Calling early elections before his opponents were ready to seriously confront him, and taking advantage of the vague sense of impending crisis surrounding North Korea, Abe successfully re-established his power, in the country and in the ruling party.

Now the question is what Abe intends to do with that newly refreshed authority. Will he spend it on a possibly chimerical pursuit of his life-long goal of constitutional revision, or will he finish another part of his wartime time history agenda and make a peace treaty deal with Russia? How will he continue to manage the constant chaos created by U.S. President Donald Trump, who arrives shortly on his doorstep?
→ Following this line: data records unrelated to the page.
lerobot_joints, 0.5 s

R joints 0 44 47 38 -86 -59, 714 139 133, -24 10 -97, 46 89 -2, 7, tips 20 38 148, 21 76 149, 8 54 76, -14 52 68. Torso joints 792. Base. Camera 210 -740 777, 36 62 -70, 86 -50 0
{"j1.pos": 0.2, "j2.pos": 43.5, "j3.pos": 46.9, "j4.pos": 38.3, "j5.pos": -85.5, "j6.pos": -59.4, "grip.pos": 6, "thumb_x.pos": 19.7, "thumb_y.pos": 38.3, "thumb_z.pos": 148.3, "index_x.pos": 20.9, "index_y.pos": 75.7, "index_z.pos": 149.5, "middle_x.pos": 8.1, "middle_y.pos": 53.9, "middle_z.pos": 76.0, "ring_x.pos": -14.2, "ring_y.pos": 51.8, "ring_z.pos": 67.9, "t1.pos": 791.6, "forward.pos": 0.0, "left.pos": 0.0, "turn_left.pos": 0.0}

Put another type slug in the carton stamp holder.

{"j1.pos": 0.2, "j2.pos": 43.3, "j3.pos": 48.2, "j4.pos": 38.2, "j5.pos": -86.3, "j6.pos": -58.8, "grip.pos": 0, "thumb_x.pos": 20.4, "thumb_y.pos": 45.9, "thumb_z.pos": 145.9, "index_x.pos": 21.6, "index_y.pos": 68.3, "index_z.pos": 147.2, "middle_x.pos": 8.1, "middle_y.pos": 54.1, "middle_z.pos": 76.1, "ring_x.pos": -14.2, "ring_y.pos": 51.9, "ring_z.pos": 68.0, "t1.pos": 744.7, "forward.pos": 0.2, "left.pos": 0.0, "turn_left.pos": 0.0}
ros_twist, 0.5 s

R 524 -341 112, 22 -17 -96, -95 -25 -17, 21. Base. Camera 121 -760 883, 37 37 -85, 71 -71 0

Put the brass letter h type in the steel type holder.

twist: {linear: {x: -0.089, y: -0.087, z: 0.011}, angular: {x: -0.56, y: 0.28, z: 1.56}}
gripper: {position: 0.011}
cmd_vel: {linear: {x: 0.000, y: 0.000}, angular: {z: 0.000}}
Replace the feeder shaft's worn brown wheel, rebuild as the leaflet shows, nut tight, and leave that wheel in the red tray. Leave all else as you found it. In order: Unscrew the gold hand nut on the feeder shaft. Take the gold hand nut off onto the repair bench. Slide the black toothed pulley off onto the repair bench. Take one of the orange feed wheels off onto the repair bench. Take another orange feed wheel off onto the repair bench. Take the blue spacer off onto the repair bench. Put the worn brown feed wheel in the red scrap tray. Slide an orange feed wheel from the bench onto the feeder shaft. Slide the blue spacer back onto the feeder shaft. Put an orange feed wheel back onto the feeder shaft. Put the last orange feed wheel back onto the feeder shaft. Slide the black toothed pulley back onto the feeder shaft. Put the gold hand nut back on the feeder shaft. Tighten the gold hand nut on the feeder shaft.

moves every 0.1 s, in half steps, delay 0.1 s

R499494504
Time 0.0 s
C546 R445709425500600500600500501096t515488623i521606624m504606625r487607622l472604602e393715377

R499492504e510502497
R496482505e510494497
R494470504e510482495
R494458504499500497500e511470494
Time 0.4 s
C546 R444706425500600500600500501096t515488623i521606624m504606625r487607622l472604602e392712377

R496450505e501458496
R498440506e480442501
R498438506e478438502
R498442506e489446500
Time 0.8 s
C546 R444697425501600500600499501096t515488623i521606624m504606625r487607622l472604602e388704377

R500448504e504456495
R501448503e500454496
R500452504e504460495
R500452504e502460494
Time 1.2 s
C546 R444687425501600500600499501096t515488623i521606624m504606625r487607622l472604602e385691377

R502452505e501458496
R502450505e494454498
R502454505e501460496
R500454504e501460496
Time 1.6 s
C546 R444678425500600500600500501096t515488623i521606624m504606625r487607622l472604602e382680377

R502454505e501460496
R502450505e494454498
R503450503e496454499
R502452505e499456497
And what indeed will happen with North Korea? Perhaps most important of all, can he ever fulfill his promises of economic revitalization of Japan?

“In policy terms, the impact of the general election will be limited,” predicts Tobias Harris, a leading American analyst for Teneo Intelligence. “The ruling coalition’s victory was a victory for stability and continuity,” he wrote just after the vote was counted. That means moving first on domestic policy issues such as passage of a supplemental and then general budget and a crucial decision on the Bank of Japan’s governorship. Constitutional revision will likely take a back seat to those priorities, Harris believes.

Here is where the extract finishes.